Na sequência, foi definida a superfície de análise, também chamada de grid. No caso do galpão, o grid foi definido a 80 cm do piso, que é aproximadamente a altura da estação de trabalho prevista. O grid definido está apresentado na Figura 15.

Figura 15 – Determinação da altura do grid para análise de autonomia de luz solar Fonte: Autoria própria, 2015.

4.4.3.3 Resultados da simulação computacional de autonomia de luz solar do Cenário 1

O Cenário 1 apresentou, em relação ao aproveitamento de iluminação natural, com uma autonomia de luz solar para a área de triagem de aproximadamente 89% das horas ocupadas.

As demais áreas (administração e depósito) também alcançaram certa autonomia de luz solar, com 66% das horas ocupadas para o depósito e 46% para a administração.

Nas figuras 16 e 17 são mostrados, respectivamente, o resultado de autonomia de luz solar para o cenário 1 e um detalhe da legenda explicativa fornecida pelo software Rhinoceros.

Figura 16 – Resultado da simulação computacional de autonomia de luz solar para Cenário 1 Fonte: Autoria própria, 2017.

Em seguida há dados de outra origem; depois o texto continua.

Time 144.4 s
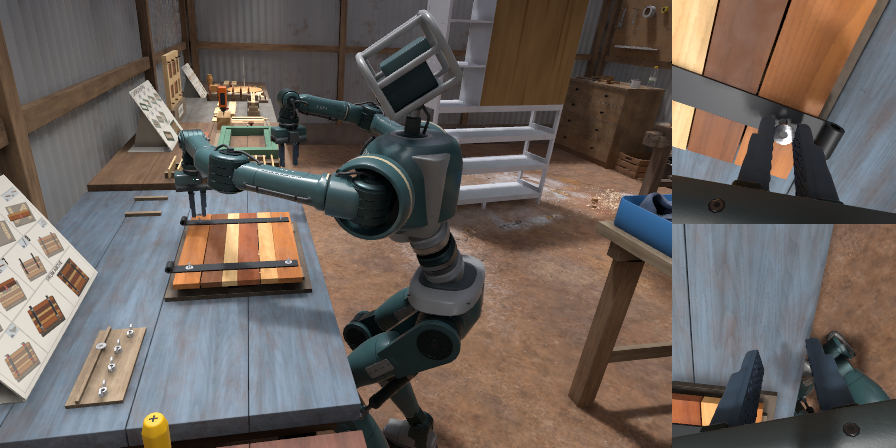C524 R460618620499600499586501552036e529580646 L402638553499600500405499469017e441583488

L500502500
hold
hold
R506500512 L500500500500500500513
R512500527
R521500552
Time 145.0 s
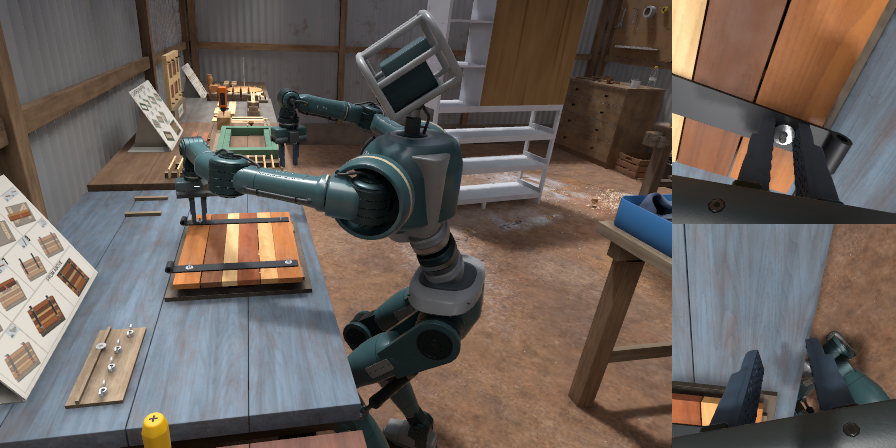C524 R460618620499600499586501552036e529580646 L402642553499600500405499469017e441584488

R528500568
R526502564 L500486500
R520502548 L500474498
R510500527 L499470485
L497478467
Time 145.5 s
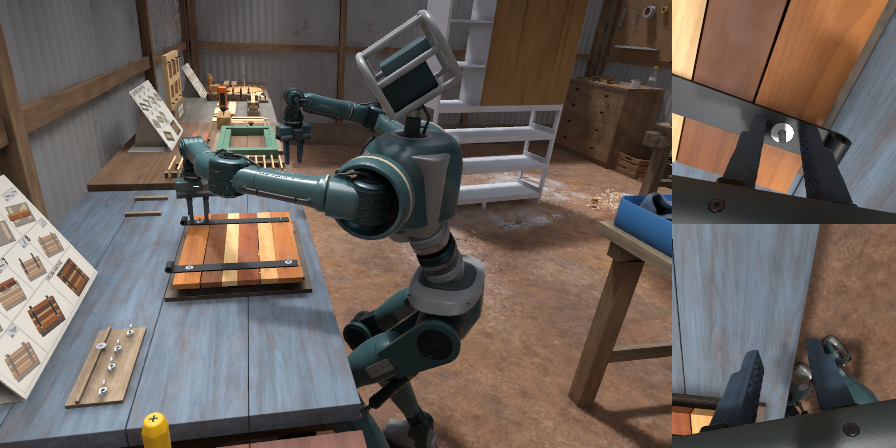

Figura 17 – Apresentação da legenda de resultado da simulação computacional de autonomia de luz solar para Cenário 1

Fonte: Autoria própria, 2017.

Neste cenário, foram analisadas apenas as áreas de trabalho do pavimento térreo. Ao utilizar o software Rhinoceros (Robert McNeel & Associates, 2012), os resultados foram apresentados em grupos chamados “nodegroups”. Na

Tabela 9 é mostrada a correspondência entre os grupos criados pelo software Rhinoceros e as áreas conforme nomeadas no projeto arquitetônico.

Tabela 9 – Grupos atribuídos pelo Rhinoceros para o Cenário 1 Denominação Referente à(s) área(s)

nodegroup00 Área de triagem

nodegroup01 Área de depósito

nodegroup02 Administração

Fonte: Autoria própria

A simulação produz também um relatório da quantidade de lux disponível em cada ponto do grid de análise, a cada hora do ano. Esses dados de saída foram compilados e estão apresentados no Gráfico 2. A pior situação de iluminância acontece no inverno, onde as 06:30 da manhã não há qualquer disponibilidade de luz solar no interior do galpão, e a iluminância máxima (que acontece as 12:30) é pouco maior que 1200 lux.

Gráfico 2 – Média de disponibilidade de luz solar (lux) nas horas de trabalho por estação no Cenário 1

Fonte: Autoria própria, 2017.

Analisando o Gráfico 2 e as Figuras 16 e 17 nota-se que nesta configuração de aberturas zenitais, a disponibilidade de luz solar no interior do galpão ultrapassa com folga a iluminância necessária para a realização das atividades. Nota-se também que, independente da estação do ano, na primeira hora de trabalho será

necessário complementar a iluminação natural com iluminação artificial para atingir o nível de iluminância desejado. No outono e no inverno, será preciso iluminação artificial nas duas primeiras horas de trabalho da manhã e também no final da tarde.